A ball player catches a ball 3.2 s after throwing it vertically upward. what height did it reach?

Answer 1

The ball did not reach any height as it fell straight back down to the player.

Step-by-step explanation:

To find the height the ball reached, we can use the equation for the motion of an object thrown vertically upwards. The equation is given by:

h = (v02 - v2)/2g

Where:

• h is the height
• v0 is the initial velocity
• v is the final velocity (0 m/s at the highest point)
• g is the acceleration due to gravity (9.8 m/s2)

Since the ball was caught, we know that its final velocity is 0 m/s. We also know that it took 3.2 seconds to reach that point.
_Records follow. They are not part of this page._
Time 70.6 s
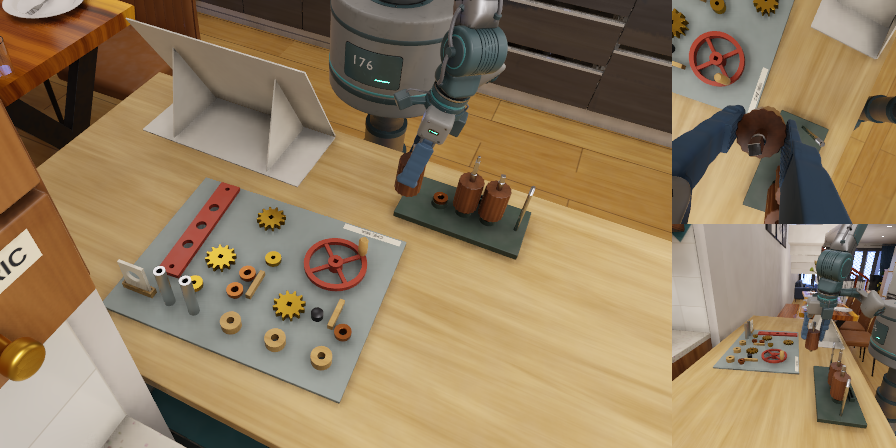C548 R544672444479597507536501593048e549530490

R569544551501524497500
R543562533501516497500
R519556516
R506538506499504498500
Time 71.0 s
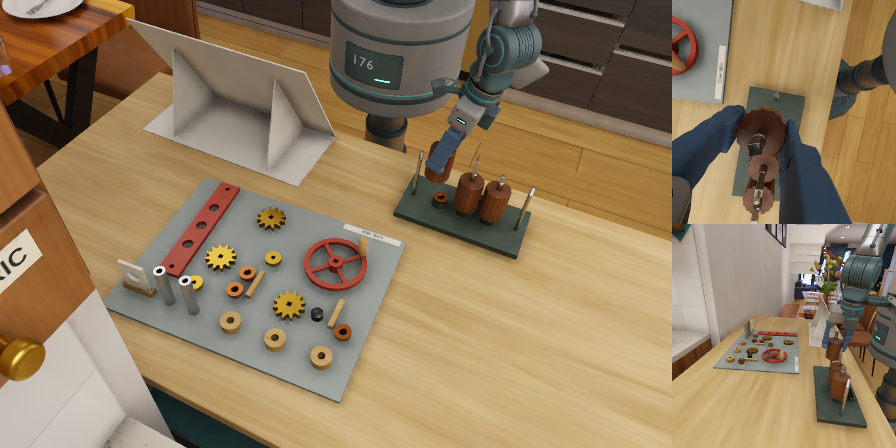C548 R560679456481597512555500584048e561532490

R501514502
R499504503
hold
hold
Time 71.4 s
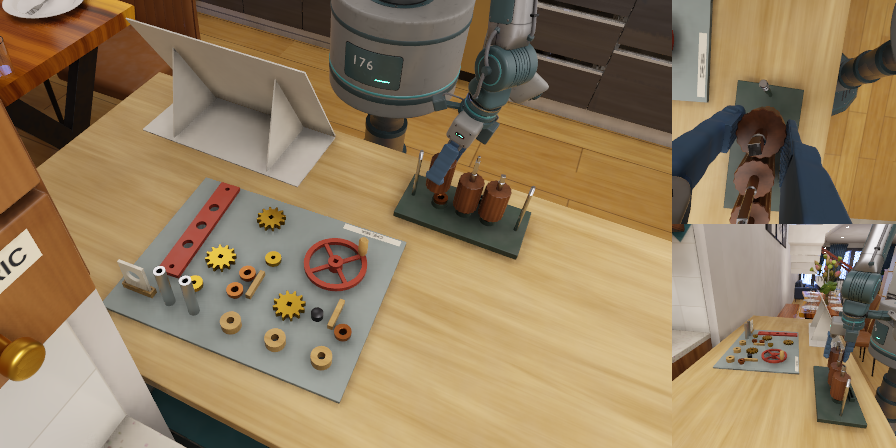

Substituting these values into the equation, we get:

h = (v02 - 0)/2(9.8)

Simplifying the equation, we have:

h = v02/19.6

To find the value of v0, we can rearrange the equation:

v0 = sqrt(h * 19.6)

Substituting the given value of h, we find:

v0 = sqrt(0 * 19.6) = 0 m/s

Therefore, the ball did not reach any height as it fell straight back down to the player.

Answer 2

At the top of the height, the velocity is zero and acceleration is negative of acceleration due to gravity ( i.e
`-9.8 m/s^2`).

The time of the ball in air is 3.2 s, so ascending time is
`3.2/2=1.6 s`.

Therefore from kinematic equation,

`v = u + gt`

Substituting the values we get,

`0= u - 9.8 (1.6)\\\\u=15.7 m/s`, Here v = 0 at top.

Now from equation,

`h=ut+(1)/(2) gt^2`, here h is the height .

So,

`h=(15.7 m/s) (1.6s)-(1)/(2) 9.8m/s^2(1.6)^2\\\\ h=25.12m-12.54m\\\\h=12.48 m`.

Thus, the ball reached at its maximum height of 12.48 m.